From: "Gary Johnson" <gjohnson144@comcast.net>
Date: January 18, 2016 at 11:27:19 AM CST
To: "Gary Johnson" <gjohnson144@comcast.net>
Subject: FW: Panel warns of creeping risks to NASA crews

 

 

Inline image 2

 

Panel warns of creeping risks to NASA crews

James Dean, FLORIDA TODAY 3:30 p.m. EST January 16, 2016

 

     NASA is ready to move forward with the development of the Space Launch System -- an advanced heavy-lift launch vehicle that will provide an entirely new national capability for human exploration beyond Earth's orbit.
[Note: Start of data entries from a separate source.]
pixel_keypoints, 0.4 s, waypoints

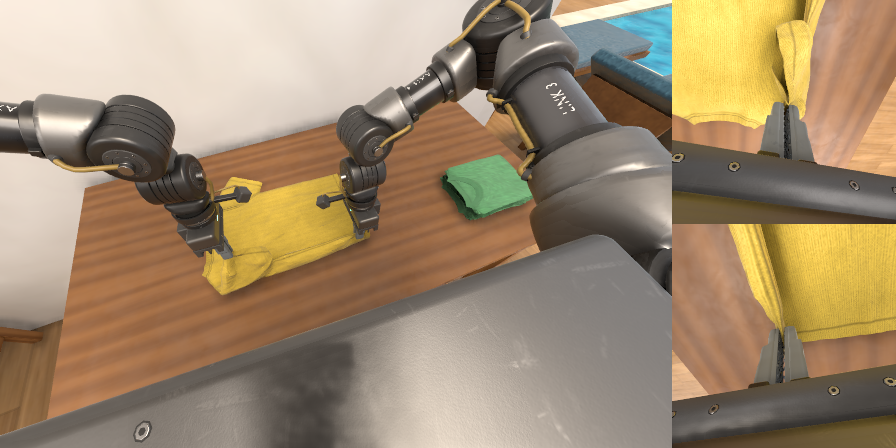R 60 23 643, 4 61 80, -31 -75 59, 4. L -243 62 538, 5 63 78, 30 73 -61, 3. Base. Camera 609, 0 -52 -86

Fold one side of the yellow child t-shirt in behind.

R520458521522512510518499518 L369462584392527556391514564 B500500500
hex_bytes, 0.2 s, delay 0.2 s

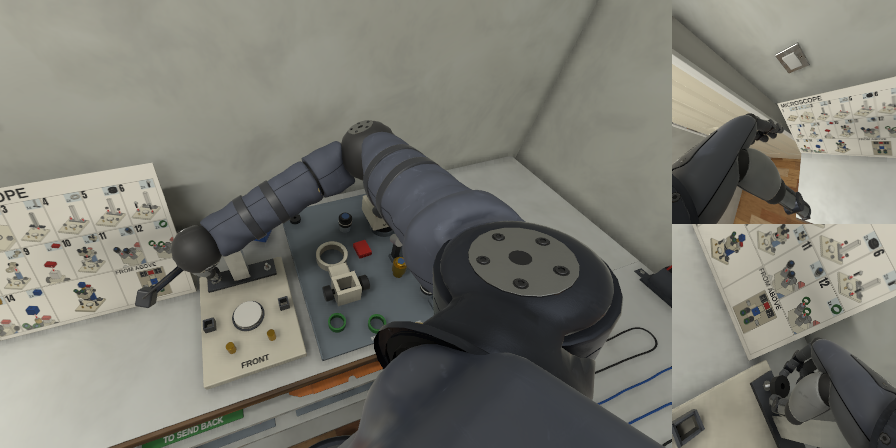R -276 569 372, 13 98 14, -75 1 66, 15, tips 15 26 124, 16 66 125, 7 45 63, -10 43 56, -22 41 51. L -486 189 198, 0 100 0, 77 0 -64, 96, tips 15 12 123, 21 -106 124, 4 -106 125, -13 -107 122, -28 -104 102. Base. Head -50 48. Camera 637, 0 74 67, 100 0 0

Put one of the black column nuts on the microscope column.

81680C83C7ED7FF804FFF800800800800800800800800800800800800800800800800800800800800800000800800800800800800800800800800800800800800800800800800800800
NASA video

An artist's rendering shows NASA's Space Launch System.(Photo: NASA)

An independent safety panel last week warned that NASA is gradually allowing funding and schedule pressures to increase risks to future human spaceflight missions, even in programs years away from launching astronauts.

"Even at this relatively early stage, schedule pressures appear to be impacting safety," said NASA's Aerospace Safety Advisory Panel, or ASAP, in its 2015 annual report.

The 42-page report focused most on preparations to launch the 322-foot Space Launch System rocket and Orion exploration capsule from Kennedy Space Center.

After an unmanned test flight planned in 2018, NASA has committed to launching a first crew in Orion by 2023, but says it continues to work toward a more aggressive launch date in 2021. The ASAP said confidence in meeting the earlier target date, however, is "close to zero" based on current budgets.

The report said NASA's test program for SLS and Orion has "gradually eroded." Concerns cited included a less extensive test of a launch abort system planned from Cape Canaveral; late changes to Orion's heat shield; and flying the capsule's life support system for the first time with a crew on board.

"This plan appears to incur an increased risk without a clearly articulated rationale," the reports says of the life support plan.

The panel also predicted a "high likelihood of delays" to planned 2017 test flights from the Space Coast by Boeing and SpaceX capsules now in development to fly crews to the International Space Station.

KSC is scheduled to host the ASAP's next meeting on Feb. 24.